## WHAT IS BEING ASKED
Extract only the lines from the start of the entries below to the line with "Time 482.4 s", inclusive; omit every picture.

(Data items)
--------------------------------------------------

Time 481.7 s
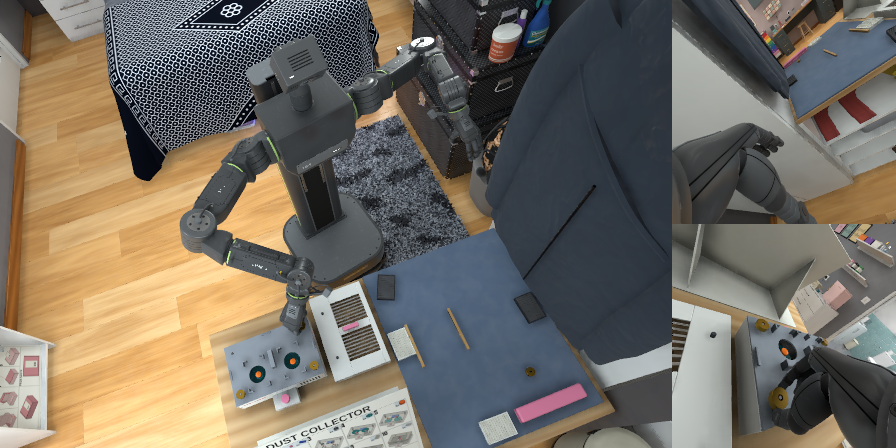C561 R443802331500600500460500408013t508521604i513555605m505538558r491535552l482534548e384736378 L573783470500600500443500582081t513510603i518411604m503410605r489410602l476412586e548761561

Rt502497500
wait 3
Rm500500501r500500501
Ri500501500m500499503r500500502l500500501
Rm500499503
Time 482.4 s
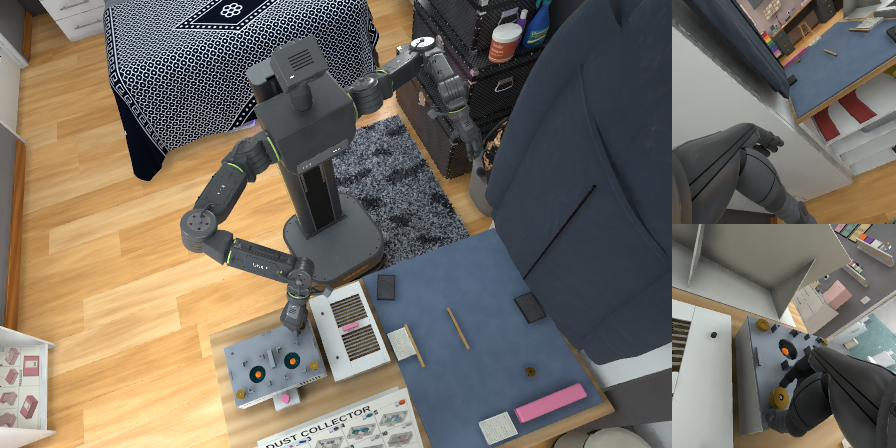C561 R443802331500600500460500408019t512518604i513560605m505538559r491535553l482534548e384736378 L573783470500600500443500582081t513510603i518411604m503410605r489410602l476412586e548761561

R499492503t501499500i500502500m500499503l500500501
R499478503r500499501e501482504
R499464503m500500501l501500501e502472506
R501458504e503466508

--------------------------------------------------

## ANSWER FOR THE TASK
Time 481.7 s
C561 R443802331500600500460500408013t508521604i513555605m505538558r491535552l482534548e384736378 L573783470500600500443500582081t513510603i518411604m503410605r489410602l476412586e548761561

Rt502497500
wait 3
Rm500500501r500500501
Ri500501500m500499503r500500502l500500501
Rm500499503
Time 482.4 s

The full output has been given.